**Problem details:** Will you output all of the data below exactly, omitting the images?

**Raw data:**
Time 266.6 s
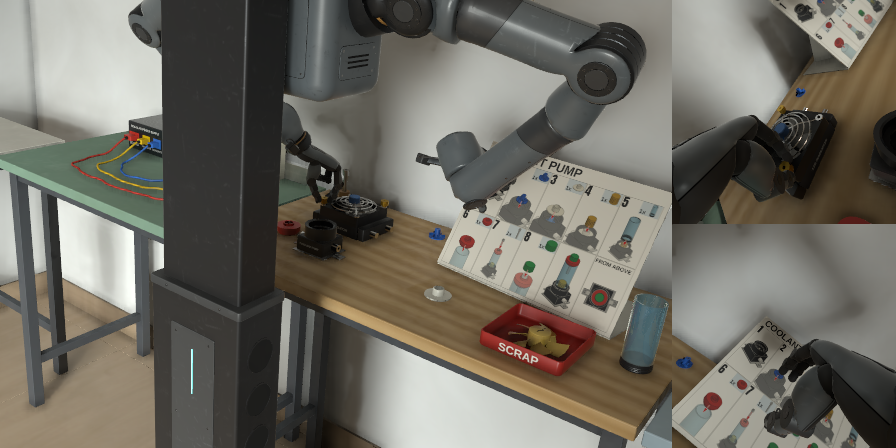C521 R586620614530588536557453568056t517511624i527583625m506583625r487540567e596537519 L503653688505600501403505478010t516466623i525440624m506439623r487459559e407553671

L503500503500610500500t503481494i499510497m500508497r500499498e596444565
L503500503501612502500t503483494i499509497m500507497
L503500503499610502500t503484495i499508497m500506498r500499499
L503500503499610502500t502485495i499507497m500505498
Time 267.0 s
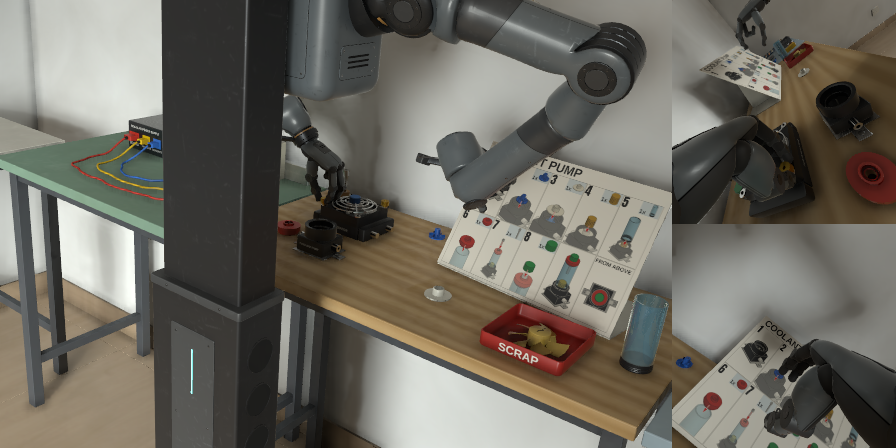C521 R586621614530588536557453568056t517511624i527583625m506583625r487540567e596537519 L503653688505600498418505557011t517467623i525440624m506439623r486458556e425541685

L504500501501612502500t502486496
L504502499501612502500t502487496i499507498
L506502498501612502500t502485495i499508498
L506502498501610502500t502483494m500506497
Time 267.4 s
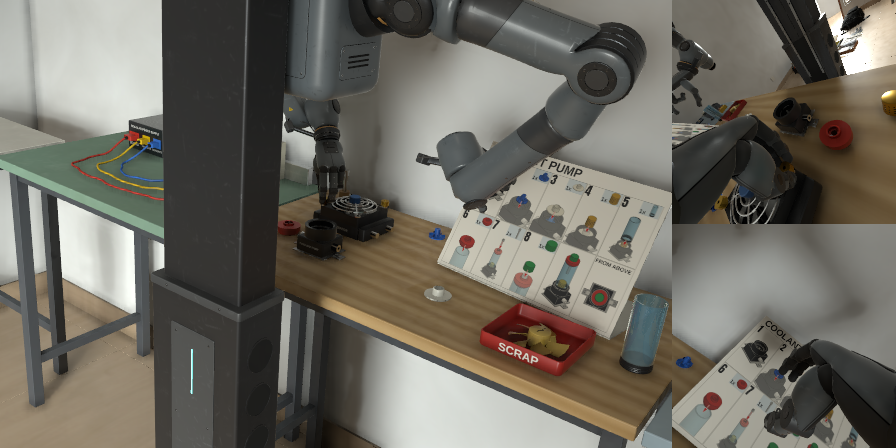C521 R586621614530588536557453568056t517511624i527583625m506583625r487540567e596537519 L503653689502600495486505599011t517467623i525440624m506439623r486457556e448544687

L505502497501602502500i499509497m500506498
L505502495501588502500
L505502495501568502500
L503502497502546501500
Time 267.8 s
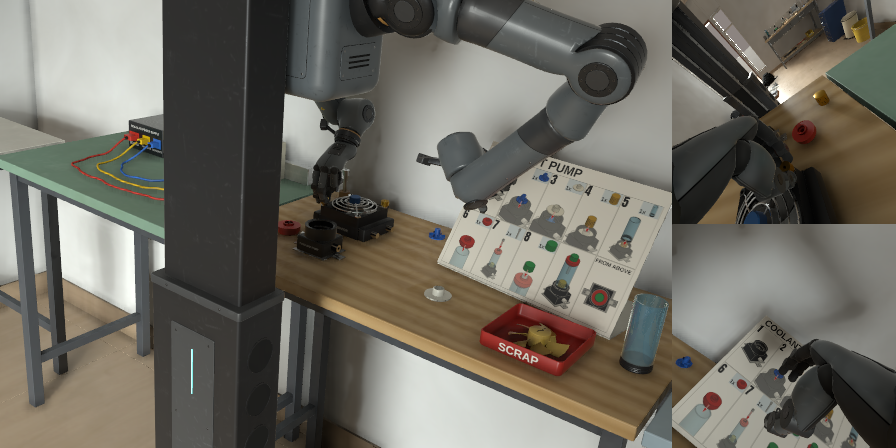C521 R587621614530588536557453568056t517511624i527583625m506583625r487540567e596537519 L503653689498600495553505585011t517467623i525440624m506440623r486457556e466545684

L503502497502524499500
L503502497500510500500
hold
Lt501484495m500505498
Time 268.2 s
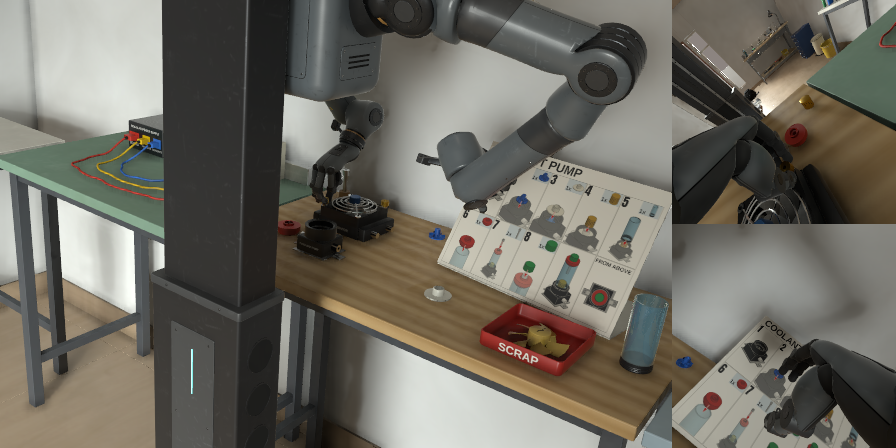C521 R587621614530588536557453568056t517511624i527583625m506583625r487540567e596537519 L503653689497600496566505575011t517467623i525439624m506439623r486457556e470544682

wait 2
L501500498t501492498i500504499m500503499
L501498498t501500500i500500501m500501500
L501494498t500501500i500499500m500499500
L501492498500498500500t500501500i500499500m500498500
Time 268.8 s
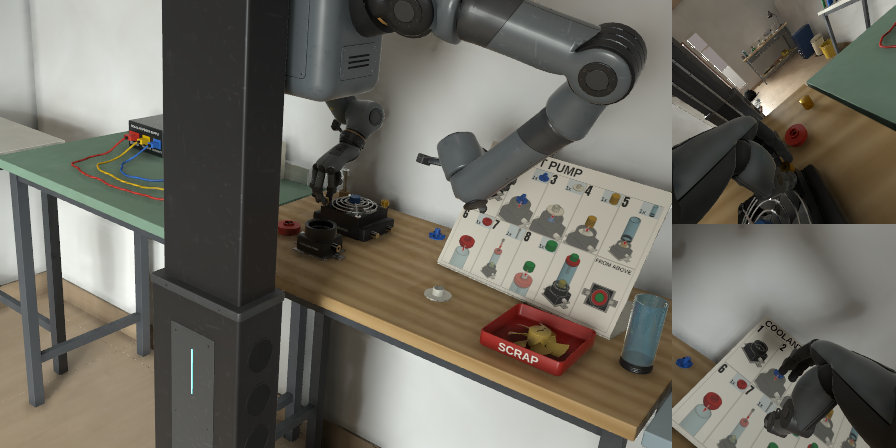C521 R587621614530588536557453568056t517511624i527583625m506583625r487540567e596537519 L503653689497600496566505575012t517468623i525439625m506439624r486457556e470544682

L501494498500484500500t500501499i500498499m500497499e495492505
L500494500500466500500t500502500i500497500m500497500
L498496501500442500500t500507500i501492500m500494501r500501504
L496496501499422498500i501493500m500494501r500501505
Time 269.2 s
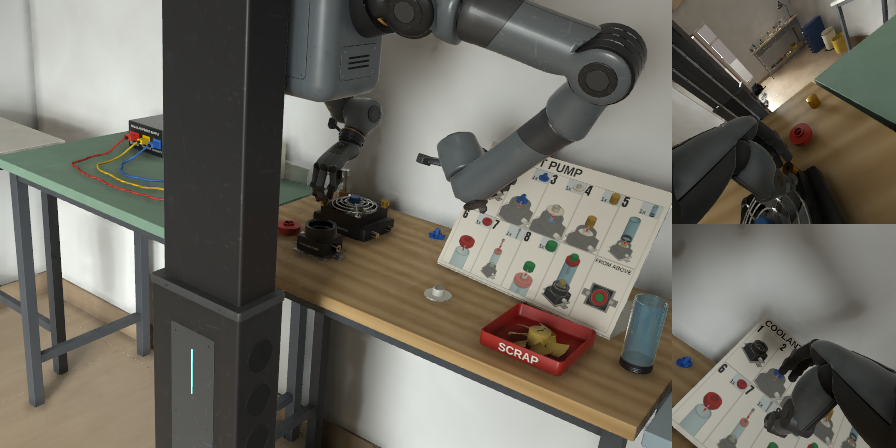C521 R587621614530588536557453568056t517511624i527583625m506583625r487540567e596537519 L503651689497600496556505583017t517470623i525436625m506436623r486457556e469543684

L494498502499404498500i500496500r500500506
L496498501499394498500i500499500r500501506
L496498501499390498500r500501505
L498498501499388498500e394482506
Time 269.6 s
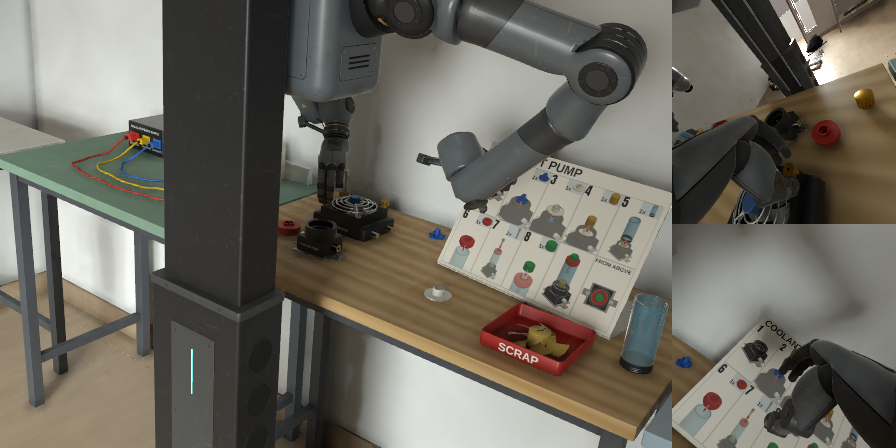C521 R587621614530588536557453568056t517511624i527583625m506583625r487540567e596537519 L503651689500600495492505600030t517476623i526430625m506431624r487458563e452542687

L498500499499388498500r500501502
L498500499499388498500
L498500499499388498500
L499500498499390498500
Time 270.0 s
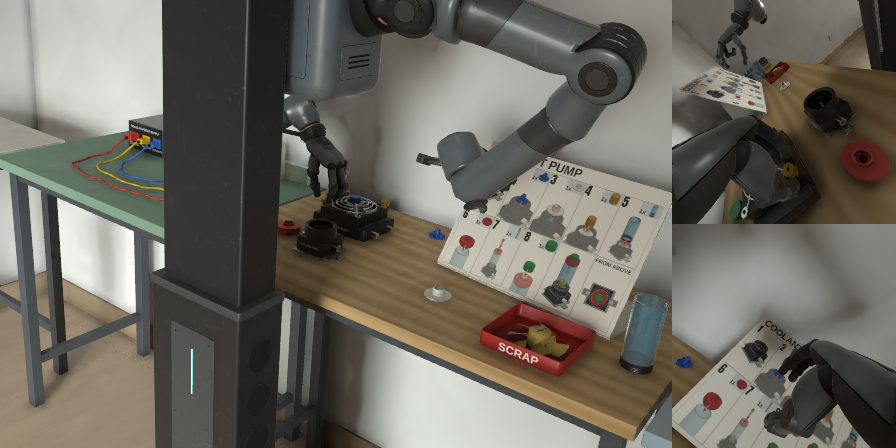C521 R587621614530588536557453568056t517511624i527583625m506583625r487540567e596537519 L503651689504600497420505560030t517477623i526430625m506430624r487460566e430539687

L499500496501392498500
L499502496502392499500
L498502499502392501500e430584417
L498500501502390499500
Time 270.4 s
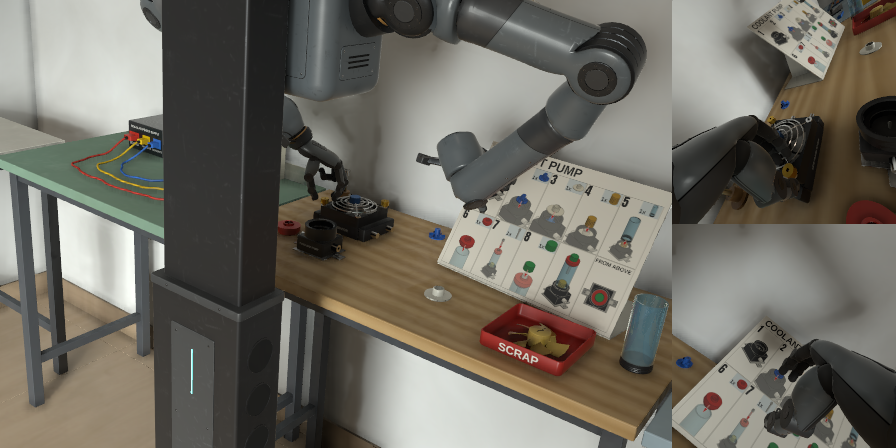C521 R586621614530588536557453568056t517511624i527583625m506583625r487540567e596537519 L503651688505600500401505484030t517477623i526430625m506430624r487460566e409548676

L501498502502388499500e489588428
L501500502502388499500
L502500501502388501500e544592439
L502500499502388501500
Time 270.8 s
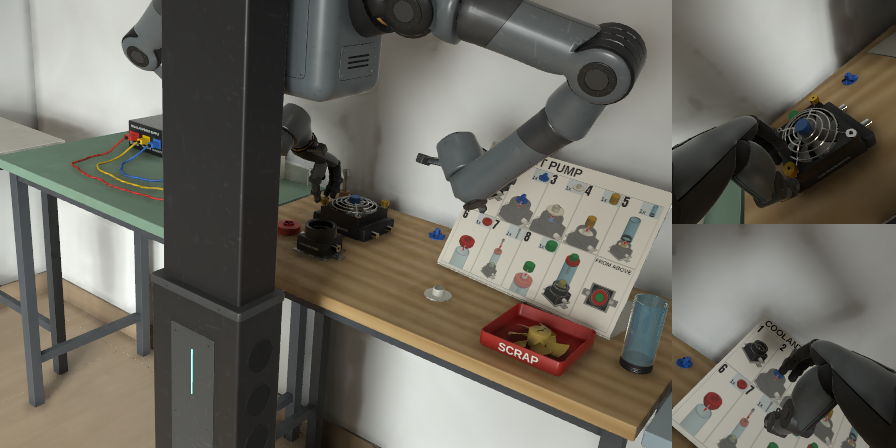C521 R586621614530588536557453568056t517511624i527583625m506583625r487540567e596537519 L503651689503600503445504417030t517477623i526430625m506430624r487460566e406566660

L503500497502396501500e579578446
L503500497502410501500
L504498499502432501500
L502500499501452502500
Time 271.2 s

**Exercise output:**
Time 266.6 s
C521 R586620614530588536557453568056t517511624i527583625m506583625r487540567e596537519 L503653688505600501403505478010t516466623i525440624m506439623r487459559e407553671

L503500503500610500500t503481494i499510497m500508497r500499498e596444565
L503500503501612502500t503483494i499509497m500507497
L503500503499610502500t503484495i499508497m500506498r500499499
L503500503499610502500t502485495i499507497m500505498
Time 267.0 s
C521 R586621614530588536557453568056t517511624i527583625m506583625r487540567e596537519 L503653688505600498418505557011t517467623i525440624m506439623r486458556e425541685

L504500501501612502500t502486496
L504502499501612502500t502487496i499507498
L506502498501612502500t502485495i499508498
L506502498501610502500t502483494m500506497
Time 267.4 s
C521 R586621614530588536557453568056t517511624i527583625m506583625r487540567e596537519 L503653689502600495486505599011t517467623i525440624m506439623r486457556e448544687

L505502497501602502500i499509497m500506498
L505502495501588502500
L505502495501568502500
L503502497502546501500
Time 267.8 s
C521 R587621614530588536557453568056t517511624i527583625m506583625r487540567e596537519 L503653689498600495553505585011t517467623i525440624m506440623r486457556e466545684

L503502497502524499500
L503502497500510500500
hold
Lt501484495m500505498
Time 268.2 s
C521 R587621614530588536557453568056t517511624i527583625m506583625r487540567e596537519 L503653689497600496566505575011t517467623i525439624m506439623r486457556e470544682

wait 2
L501500498t501492498i500504499m500503499
L501498498t501500500i500500501m500501500
L501494498t500501500i500499500m500499500
L501492498500498500500t500501500i500499500m500498500
Time 268.8 s
C521 R587621614530588536557453568056t517511624i527583625m506583625r487540567e596537519 L503653689497600496566505575012t517468623i525439625m506439624r486457556e470544682

L501494498500484500500t500501499i500498499m500497499e495492505
L500494500500466500500t500502500i500497500m500497500
L498496501500442500500t500507500i501492500m500494501r500501504
L496496501499422498500i501493500m500494501r500501505
Time 269.2 s
C521 R587621614530588536557453568056t517511624i527583625m506583625r487540567e596537519 L503651689497600496556505583017t517470623i525436625m506436623r486457556e469543684

L494498502499404498500i500496500r500500506
L496498501499394498500i500499500r500501506
L496498501499390498500r500501505
L498498501499388498500e394482506
Time 269.6 s
C521 R587621614530588536557453568056t517511624i527583625m506583625r487540567e596537519 L503651689500600495492505600030t517476623i526430625m506431624r487458563e452542687

L498500499499388498500r500501502
L498500499499388498500
L498500499499388498500
L499500498499390498500
Time 270.0 s
C521 R587621614530588536557453568056t517511624i527583625m506583625r487540567e596537519 L503651689504600497420505560030t517477623i526430625m506430624r487460566e430539687

L499500496501392498500
L499502496502392499500
L498502499502392501500e430584417
L498500501502390499500
Time 270.4 s
C521 R586621614530588536557453568056t517511624i527583625m506583625r487540567e596537519 L503651688505600500401505484030t517477623i526430625m506430624r487460566e409548676

L501498502502388499500e489588428
L501500502502388499500
L502500501502388501500e544592439
L502500499502388501500
Time 270.8 s
C521 R586621614530588536557453568056t517511624i527583625m506583625r487540567e596537519 L503651689503600503445504417030t517477623i526430625m506430624r487460566e406566660

L503500497502396501500e579578446
L503500497502410501500
L504498499502432501500
L502500499501452502500
Time 271.2 s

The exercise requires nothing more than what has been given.